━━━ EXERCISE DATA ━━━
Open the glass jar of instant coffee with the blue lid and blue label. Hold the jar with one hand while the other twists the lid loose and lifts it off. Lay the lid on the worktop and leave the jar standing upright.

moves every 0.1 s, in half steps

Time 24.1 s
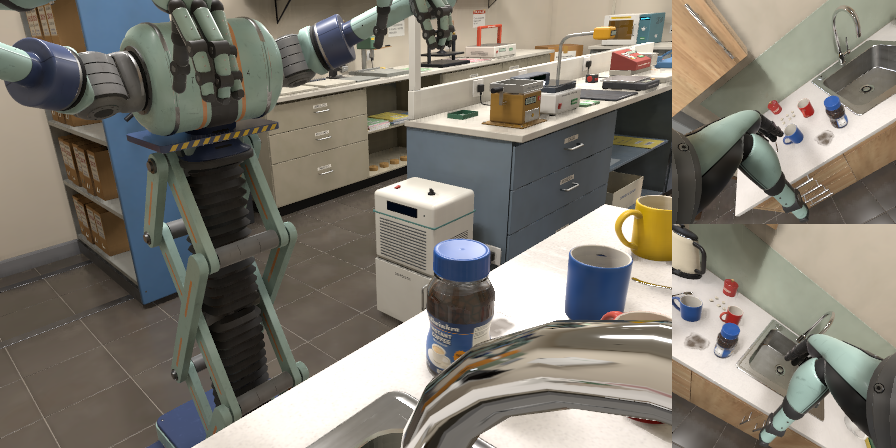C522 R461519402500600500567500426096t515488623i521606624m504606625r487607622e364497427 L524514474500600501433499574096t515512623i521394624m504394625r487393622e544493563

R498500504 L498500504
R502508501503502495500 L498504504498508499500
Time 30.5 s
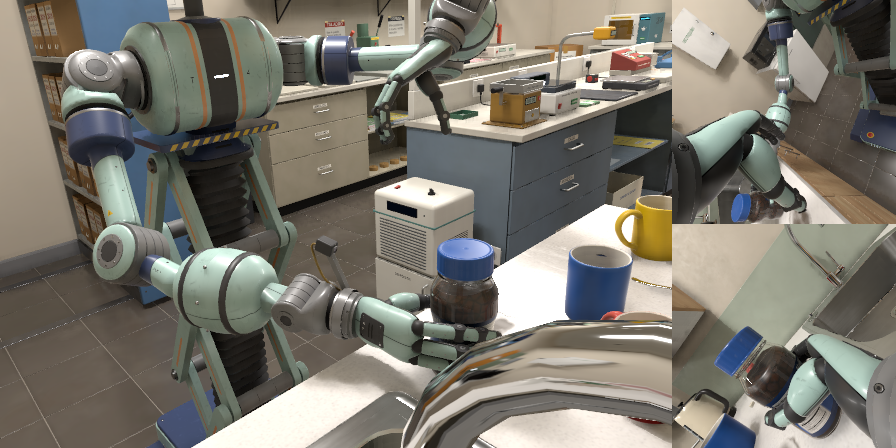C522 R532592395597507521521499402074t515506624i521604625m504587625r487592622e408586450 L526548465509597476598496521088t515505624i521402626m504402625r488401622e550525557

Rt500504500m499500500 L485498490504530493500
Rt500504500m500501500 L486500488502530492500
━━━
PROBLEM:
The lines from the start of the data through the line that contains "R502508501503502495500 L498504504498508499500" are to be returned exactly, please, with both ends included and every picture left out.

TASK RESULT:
Open the glass jar of instant coffee with the blue lid and blue label. Hold the jar with one hand while the other twists the lid loose and lifts it off. Lay the lid on the worktop and leave the jar standing upright.

moves every 0.1 s, in half steps

Time 24.1 s
C522 R461519402500600500567500426096t515488623i521606624m504606625r487607622e364497427 L524514474500600501433499574096t515512623i521394624m504394625r487393622e544493563

R498500504 L498500504
R502508501503502495500 L498504504498508499500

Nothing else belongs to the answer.